Why It Matters if Canada’s Science Chief is a Creationist
Phil Plait makes some good points about Canadian Science Minister Gary Goodyear, and why it matters if Canada’s chief science guy is a creationist: Canadian Science Minister update: kinda.
As I pointed out in my post yesterday, religion is irrelevant only if it doesn’t affect the job. But as we have seen over the past 8 years in the US, religion does indeed have a tendency to affect people’s decisions, especially, critically, if they are a creationist. Then it colors everything they do, including trying to overthrow the Constitution.
Of course, this is Canada and not the United States we’re talking about here, so the ground rules legally are different. But tell me, how would you feel if the head of your federal science department told you he believes the Earth is flat? Or the Sun revolves around the Earth? Or that he thinks the sky is a great crystal sphere, and he lies awake at night worried that the Voyager probes will smash it and let all our air out?

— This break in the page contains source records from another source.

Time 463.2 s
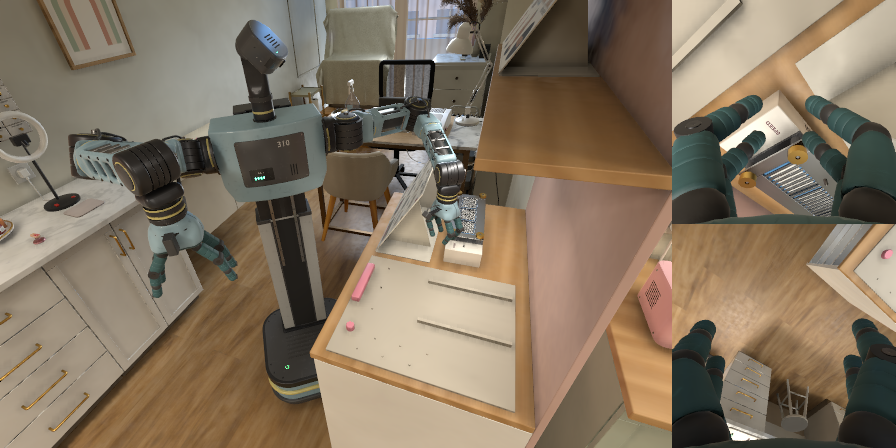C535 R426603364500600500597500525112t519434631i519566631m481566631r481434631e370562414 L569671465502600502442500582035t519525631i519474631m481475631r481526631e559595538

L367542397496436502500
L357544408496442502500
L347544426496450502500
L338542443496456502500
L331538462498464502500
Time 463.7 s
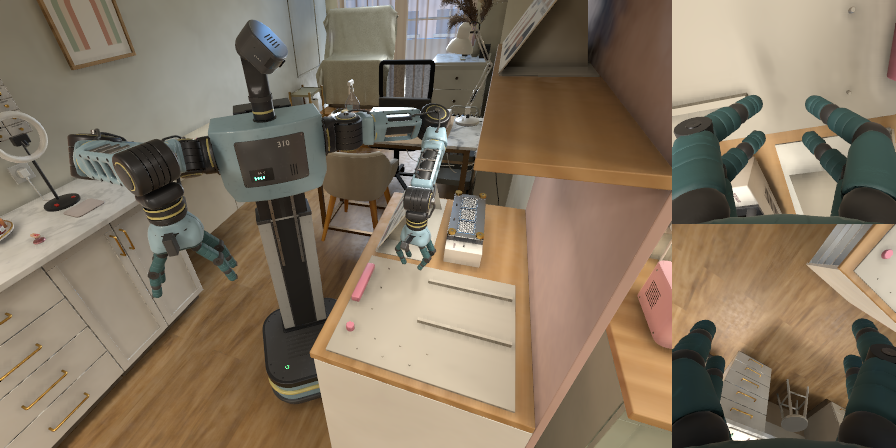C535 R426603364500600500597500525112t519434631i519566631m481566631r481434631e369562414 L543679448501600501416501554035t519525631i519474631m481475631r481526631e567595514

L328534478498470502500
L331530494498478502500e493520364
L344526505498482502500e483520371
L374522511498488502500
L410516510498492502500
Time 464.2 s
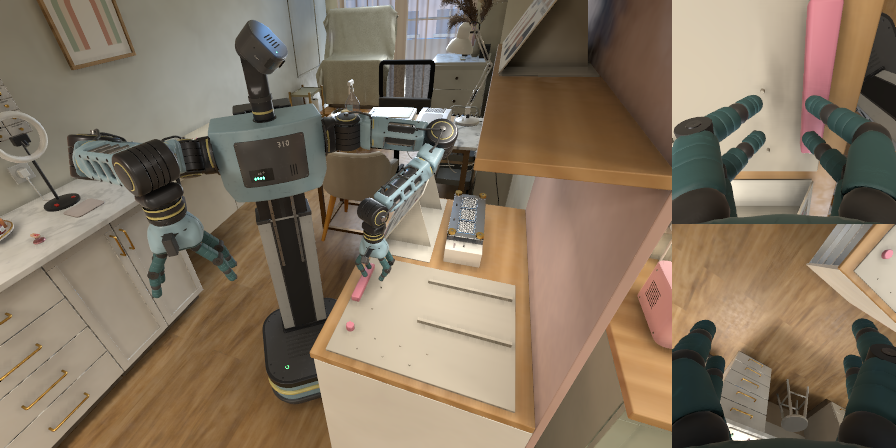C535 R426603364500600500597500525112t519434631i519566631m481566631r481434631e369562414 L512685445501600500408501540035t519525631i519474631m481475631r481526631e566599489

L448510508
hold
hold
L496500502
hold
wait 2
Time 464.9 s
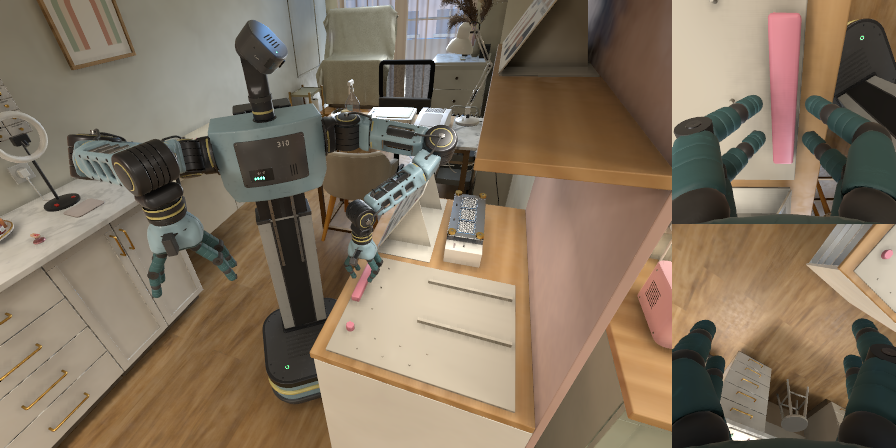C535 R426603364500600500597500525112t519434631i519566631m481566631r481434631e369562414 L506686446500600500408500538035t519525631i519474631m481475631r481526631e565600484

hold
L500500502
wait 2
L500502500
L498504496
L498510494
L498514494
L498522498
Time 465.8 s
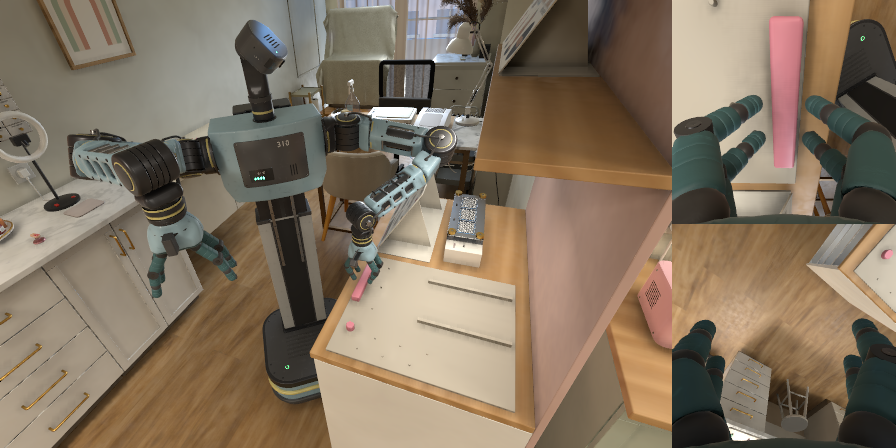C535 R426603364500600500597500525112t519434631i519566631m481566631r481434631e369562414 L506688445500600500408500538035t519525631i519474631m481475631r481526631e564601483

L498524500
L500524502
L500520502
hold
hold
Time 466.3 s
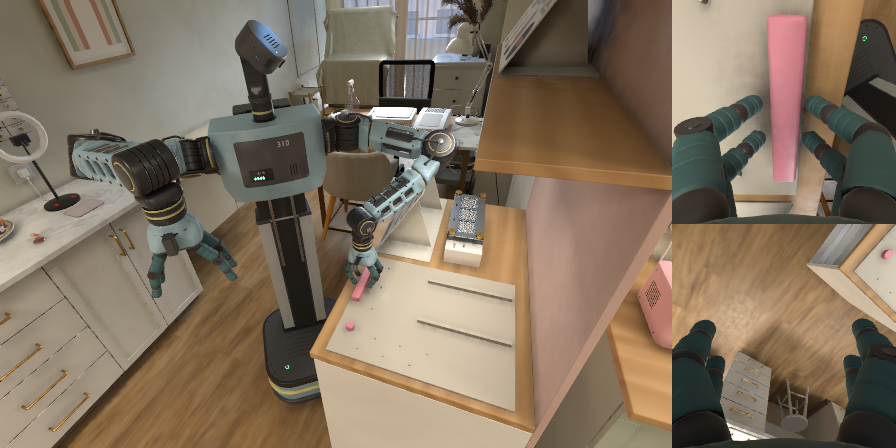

Those beliefs have just as much basis as young Earth creationism: they are faith-based only, and have no evidence for them, and about a billion solid pieces of evidence against them. If your science advisor told you any of those things, you’d think he was crazy and you’d look for a replacement.
So yeah, you’re darn tootin’ this is a relevant question. And for him to say otherwise is a denial of reality both politically and, well, realistically.